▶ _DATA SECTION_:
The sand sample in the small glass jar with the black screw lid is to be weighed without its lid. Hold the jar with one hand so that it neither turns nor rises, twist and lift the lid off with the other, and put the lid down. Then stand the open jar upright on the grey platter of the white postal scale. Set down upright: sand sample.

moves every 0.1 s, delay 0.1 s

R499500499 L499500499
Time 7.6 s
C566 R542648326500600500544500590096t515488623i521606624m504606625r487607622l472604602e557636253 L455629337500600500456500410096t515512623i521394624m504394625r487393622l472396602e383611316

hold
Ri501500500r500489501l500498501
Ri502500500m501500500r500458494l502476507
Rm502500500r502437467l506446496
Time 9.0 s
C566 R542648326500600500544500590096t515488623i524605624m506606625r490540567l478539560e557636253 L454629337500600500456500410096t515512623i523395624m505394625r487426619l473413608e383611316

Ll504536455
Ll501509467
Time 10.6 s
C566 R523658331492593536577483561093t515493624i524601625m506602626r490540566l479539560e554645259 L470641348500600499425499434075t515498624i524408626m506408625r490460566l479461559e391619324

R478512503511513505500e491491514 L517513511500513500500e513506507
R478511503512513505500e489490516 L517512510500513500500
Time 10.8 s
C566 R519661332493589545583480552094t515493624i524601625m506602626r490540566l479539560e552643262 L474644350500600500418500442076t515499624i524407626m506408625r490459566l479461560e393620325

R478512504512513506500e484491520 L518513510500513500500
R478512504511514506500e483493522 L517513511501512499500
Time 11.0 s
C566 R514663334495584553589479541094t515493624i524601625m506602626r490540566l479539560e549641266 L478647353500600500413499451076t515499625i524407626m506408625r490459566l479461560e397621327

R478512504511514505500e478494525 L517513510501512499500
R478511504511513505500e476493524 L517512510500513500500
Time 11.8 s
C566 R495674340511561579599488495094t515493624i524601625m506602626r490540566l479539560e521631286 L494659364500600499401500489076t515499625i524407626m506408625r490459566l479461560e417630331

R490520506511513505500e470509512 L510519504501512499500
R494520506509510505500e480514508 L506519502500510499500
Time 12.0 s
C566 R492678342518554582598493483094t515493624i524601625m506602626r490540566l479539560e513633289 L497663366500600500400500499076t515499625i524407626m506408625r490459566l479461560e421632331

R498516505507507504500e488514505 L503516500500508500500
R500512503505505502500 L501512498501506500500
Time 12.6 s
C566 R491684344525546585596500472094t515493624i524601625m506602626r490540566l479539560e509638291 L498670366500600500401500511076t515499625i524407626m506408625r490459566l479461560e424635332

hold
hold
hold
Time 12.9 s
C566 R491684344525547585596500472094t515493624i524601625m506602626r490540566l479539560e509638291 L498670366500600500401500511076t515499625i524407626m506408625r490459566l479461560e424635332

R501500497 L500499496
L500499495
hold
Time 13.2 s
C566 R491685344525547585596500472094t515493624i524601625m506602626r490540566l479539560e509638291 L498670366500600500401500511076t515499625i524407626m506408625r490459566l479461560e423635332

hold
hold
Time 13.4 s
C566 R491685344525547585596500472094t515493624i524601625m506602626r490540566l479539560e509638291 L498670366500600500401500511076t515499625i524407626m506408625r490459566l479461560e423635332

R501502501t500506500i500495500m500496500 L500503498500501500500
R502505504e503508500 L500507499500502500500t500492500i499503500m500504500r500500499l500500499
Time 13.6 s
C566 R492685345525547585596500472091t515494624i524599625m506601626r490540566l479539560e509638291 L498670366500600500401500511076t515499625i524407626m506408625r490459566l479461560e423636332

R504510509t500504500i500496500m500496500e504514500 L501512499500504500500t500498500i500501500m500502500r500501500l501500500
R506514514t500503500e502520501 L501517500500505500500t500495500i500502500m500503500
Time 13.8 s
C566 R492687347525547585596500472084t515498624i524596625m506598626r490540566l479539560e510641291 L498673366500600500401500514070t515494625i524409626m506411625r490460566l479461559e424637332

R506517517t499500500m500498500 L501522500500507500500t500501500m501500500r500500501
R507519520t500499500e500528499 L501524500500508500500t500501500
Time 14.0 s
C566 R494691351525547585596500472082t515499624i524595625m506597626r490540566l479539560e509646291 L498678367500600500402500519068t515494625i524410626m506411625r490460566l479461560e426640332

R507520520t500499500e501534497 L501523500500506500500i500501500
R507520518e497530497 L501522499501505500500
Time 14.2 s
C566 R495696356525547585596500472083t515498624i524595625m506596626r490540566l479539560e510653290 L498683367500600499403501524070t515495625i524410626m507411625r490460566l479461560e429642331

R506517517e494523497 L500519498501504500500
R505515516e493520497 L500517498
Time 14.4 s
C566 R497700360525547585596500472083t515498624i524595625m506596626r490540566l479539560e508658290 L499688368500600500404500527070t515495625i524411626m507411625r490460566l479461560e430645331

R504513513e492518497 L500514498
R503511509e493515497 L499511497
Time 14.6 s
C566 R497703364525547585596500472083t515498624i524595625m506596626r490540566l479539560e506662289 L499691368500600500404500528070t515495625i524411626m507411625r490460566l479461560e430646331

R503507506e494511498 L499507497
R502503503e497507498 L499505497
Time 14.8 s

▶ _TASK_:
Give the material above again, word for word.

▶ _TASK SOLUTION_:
The sand sample in the small glass jar with the black screw lid is to be weighed without its lid. Hold the jar with one hand so that it neither turns nor rises, twist and lift the lid off with the other, and put the lid down. Then stand the open jar upright on the grey platter of the white postal scale. Set down upright: sand sample.

moves every 0.1 s, delay 0.1 s

R499500499 L499500499
Time 7.6 s
C566 R542648326500600500544500590096t515488623i521606624m504606625r487607622l472604602e557636253 L455629337500600500456500410096t515512623i521394624m504394625r487393622l472396602e383611316

hold
Ri501500500r500489501l500498501
Ri502500500m501500500r500458494l502476507
Rm502500500r502437467l506446496
Time 9.0 s
C566 R542648326500600500544500590096t515488623i524605624m506606625r490540567l478539560e557636253 L454629337500600500456500410096t515512623i523395624m505394625r487426619l473413608e383611316

Ll504536455
Ll501509467
Time 10.6 s
C566 R523658331492593536577483561093t515493624i524601625m506602626r490540566l479539560e554645259 L470641348500600499425499434075t515498624i524408626m506408625r490460566l479461559e391619324

R478512503511513505500e491491514 L517513511500513500500e513506507
R478511503512513505500e489490516 L517512510500513500500
Time 10.8 s
C566 R519661332493589545583480552094t515493624i524601625m506602626r490540566l479539560e552643262 L474644350500600500418500442076t515499624i524407626m506408625r490459566l479461560e393620325

R478512504512513506500e484491520 L518513510500513500500
R478512504511514506500e483493522 L517513511501512499500
Time 11.0 s
C566 R514663334495584553589479541094t515493624i524601625m506602626r490540566l479539560e549641266 L478647353500600500413499451076t515499625i524407626m506408625r490459566l479461560e397621327

R478512504511514505500e478494525 L517513510501512499500
R478511504511513505500e476493524 L517512510500513500500
Time 11.8 s
C566 R495674340511561579599488495094t515493624i524601625m506602626r490540566l479539560e521631286 L494659364500600499401500489076t515499625i524407626m506408625r490459566l479461560e417630331

R490520506511513505500e470509512 L510519504501512499500
R494520506509510505500e480514508 L506519502500510499500
Time 12.0 s
C566 R492678342518554582598493483094t515493624i524601625m506602626r490540566l479539560e513633289 L497663366500600500400500499076t515499625i524407626m506408625r490459566l479461560e421632331

R498516505507507504500e488514505 L503516500500508500500
R500512503505505502500 L501512498501506500500
Time 12.6 s
C566 R491684344525546585596500472094t515493624i524601625m506602626r490540566l479539560e509638291 L498670366500600500401500511076t515499625i524407626m506408625r490459566l479461560e424635332

hold
hold
hold
Time 12.9 s
C566 R491684344525547585596500472094t515493624i524601625m506602626r490540566l479539560e509638291 L498670366500600500401500511076t515499625i524407626m506408625r490459566l479461560e424635332

R501500497 L500499496
L500499495
hold
Time 13.2 s
C566 R491685344525547585596500472094t515493624i524601625m506602626r490540566l479539560e509638291 L498670366500600500401500511076t515499625i524407626m506408625r490459566l479461560e423635332

hold
hold
Time 13.4 s
C566 R491685344525547585596500472094t515493624i524601625m506602626r490540566l479539560e509638291 L498670366500600500401500511076t515499625i524407626m506408625r490459566l479461560e423635332

R501502501t500506500i500495500m500496500 L500503498500501500500
R502505504e503508500 L500507499500502500500t500492500i499503500m500504500r500500499l500500499
Time 13.6 s
C566 R492685345525547585596500472091t515494624i524599625m506601626r490540566l479539560e509638291 L498670366500600500401500511076t515499625i524407626m506408625r490459566l479461560e423636332

R504510509t500504500i500496500m500496500e504514500 L501512499500504500500t500498500i500501500m500502500r500501500l501500500
R506514514t500503500e502520501 L501517500500505500500t500495500i500502500m500503500
Time 13.8 s
C566 R492687347525547585596500472084t515498624i524596625m506598626r490540566l479539560e510641291 L498673366500600500401500514070t515494625i524409626m506411625r490460566l479461559e424637332

R506517517t499500500m500498500 L501522500500507500500t500501500m501500500r500500501
R507519520t500499500e500528499 L501524500500508500500t500501500
Time 14.0 s
C566 R494691351525547585596500472082t515499624i524595625m506597626r490540566l479539560e509646291 L498678367500600500402500519068t515494625i524410626m506411625r490460566l479461560e426640332

R507520520t500499500e501534497 L501523500500506500500i500501500
R507520518e497530497 L501522499501505500500
Time 14.2 s
C566 R495696356525547585596500472083t515498624i524595625m506596626r490540566l479539560e510653290 L498683367500600499403501524070t515495625i524410626m507411625r490460566l479461560e429642331

R506517517e494523497 L500519498501504500500
R505515516e493520497 L500517498
Time 14.4 s
C566 R497700360525547585596500472083t515498624i524595625m506596626r490540566l479539560e508658290 L499688368500600500404500527070t515495625i524411626m507411625r490460566l479461560e430645331

R504513513e492518497 L500514498
R503511509e493515497 L499511497
Time 14.6 s
C566 R497703364525547585596500472083t515498624i524595625m506596626r490540566l479539560e506662289 L499691368500600500404500528070t515495625i524411626m507411625r490460566l479461560e430646331

R503507506e494511498 L499507497
R502503503e497507498 L499505497
Time 14.8 s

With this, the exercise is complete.